Raft thought for a moment. "Last I heard, he was in Redmarsh." He watches over the salt fields. If you hit him there, he won't be able to run away. But he is safe. Taros sends runners.

"And what about Nerine?" I asked.

"Based in the willow grove outside Taros' keep. She talks to the elders. She reads the bones. She told them that the moon would help them be sneaky.

The room got smaller and smaller until the torchlight was the only thing that seemed to point the way. Everything fell into place like a fevered map spread out in front of me. Taros had not only broken a friendship; he had also broken the fragile web of trust that held our packs together. He had planted fear where loyalty had once been.
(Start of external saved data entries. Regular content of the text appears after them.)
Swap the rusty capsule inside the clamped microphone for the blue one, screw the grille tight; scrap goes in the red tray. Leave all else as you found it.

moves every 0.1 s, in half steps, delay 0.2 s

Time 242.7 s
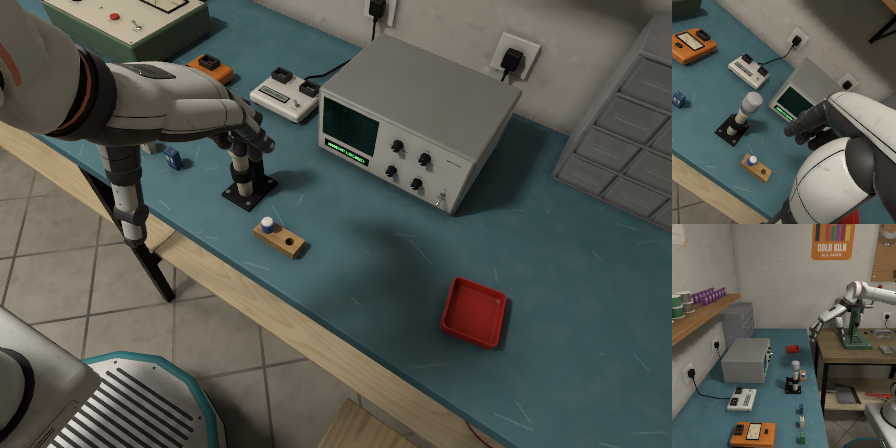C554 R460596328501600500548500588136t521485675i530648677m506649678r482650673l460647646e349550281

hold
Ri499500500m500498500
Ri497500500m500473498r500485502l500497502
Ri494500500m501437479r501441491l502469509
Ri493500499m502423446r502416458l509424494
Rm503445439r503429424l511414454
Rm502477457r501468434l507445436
I got up, and the chair screeched like a scream. My shadow stretched long over Raft's head as he bowed. I told you, "You will lead a scout team to Redmarsh." "You will show us the paths that Kellen and Nerine took. You will show us the way to anyone else you have helped. And you will help me understand the holes Taros has made in our world.

Raft's face was blank. "And what if I say no?"

I said, "You won't." "You will want to be forgiven and you will be useful." If you get in my way, I'll make you wish you had never been born. That sentence had a truth in it that tasted like iron on my tongue. It was true for a man who had seen his friend's heart stop.

He shrugged, and the movement was small but complete.